We already know that, A[i-1] < A[i] and B[j-1] < B[j] as arrays A and B are sorted. All we need to check if A[i-1] <= B[j] and B[j-1] <= A[i], if index i and j satisfy this conditions, then median will be average of max of left part and min of right part if n+m is even and max(A[i-1], B[j-1]) if n+m is odd.

Let’s make an assumption that n>=m, then j = (n+m+1)/2 -i, it will always lead to j as a positive integer for possible values of i (o ~m) and avoid array out of bound errors and automatically makes the first condition true.

Now, problem reduces to find index i such that A[i-1] <= B[j] and B[j-1]<=A[i] is true.

This is where binary search comes into the picture. We can start as mid of array A, j = (n+m+1)/2-i, and see if this i satisfies the condition.

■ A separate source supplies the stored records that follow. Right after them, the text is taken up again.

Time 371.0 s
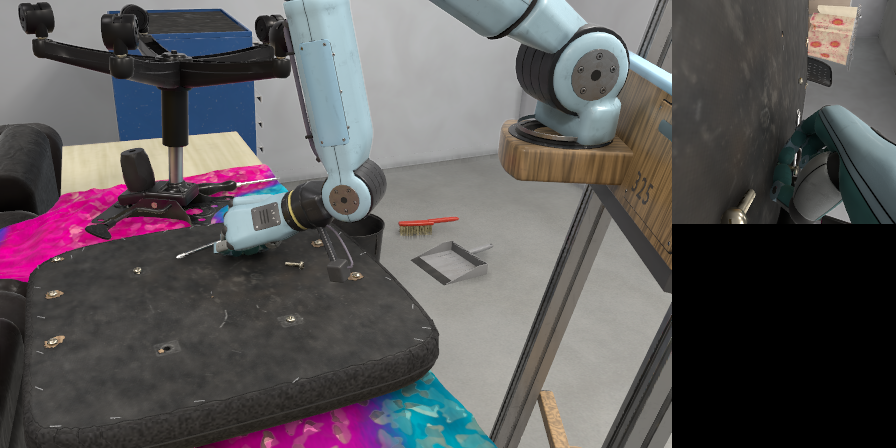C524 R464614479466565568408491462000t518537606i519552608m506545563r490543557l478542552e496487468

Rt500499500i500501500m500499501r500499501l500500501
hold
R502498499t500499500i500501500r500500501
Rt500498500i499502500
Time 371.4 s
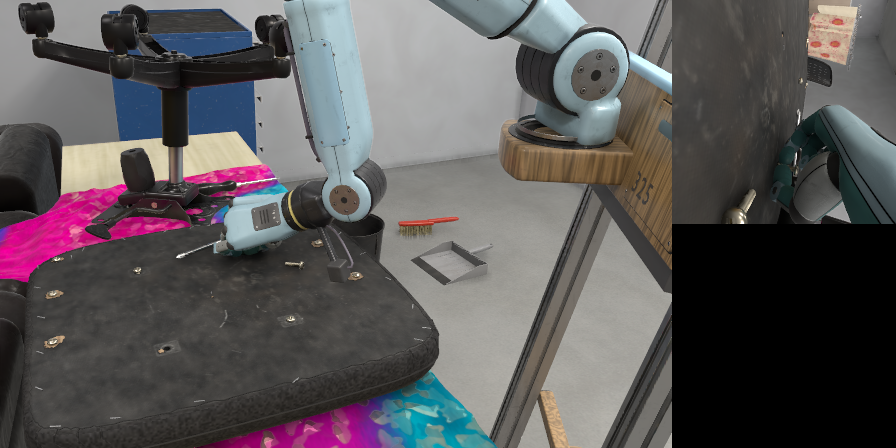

There can be three possible outcomes for the condition.
1. A[i-1] <= B[j] and B[j-1]<=A[i] is true, we return the index i.
2. If B[j-1] > A[i], in this case, A[i] is too small. How can we increase it? by moving towards right. If i is increased, value A[i] is bound to increase, and also it will decrease j. In this case, B[j-1] will decrease and A[i] will increase which will make B[j-1]<=A[i] true. So, limit search space for i to mid+1 to mand go to step 1.
3. A[i-1] > B[j], means A[i-1] is too big. And we must decrease i to get A[i-1]<=B[j]. Limit search space for i to 0 mid-1 and go to step 1

Let’s take an example and see how this works. Out initial two arrays as follows.

median of two sorted arrays leetcode

The index i is mid of array A and corresponding j will as shown

median of two sorted arrays leetcode solution

Since condition B[j-1] <= A[i] is not met, we discard left of A and right of B and find new i and j based on remaining array elements.

get median of two sorted arrays

Finally, our condition that A[i-1]<= B[j] and B[j-1] <=A[i] is satisfied, find the max of left and min of right and based on even or odd length of two arrays, return average of the max of left and min of right or return a max of left.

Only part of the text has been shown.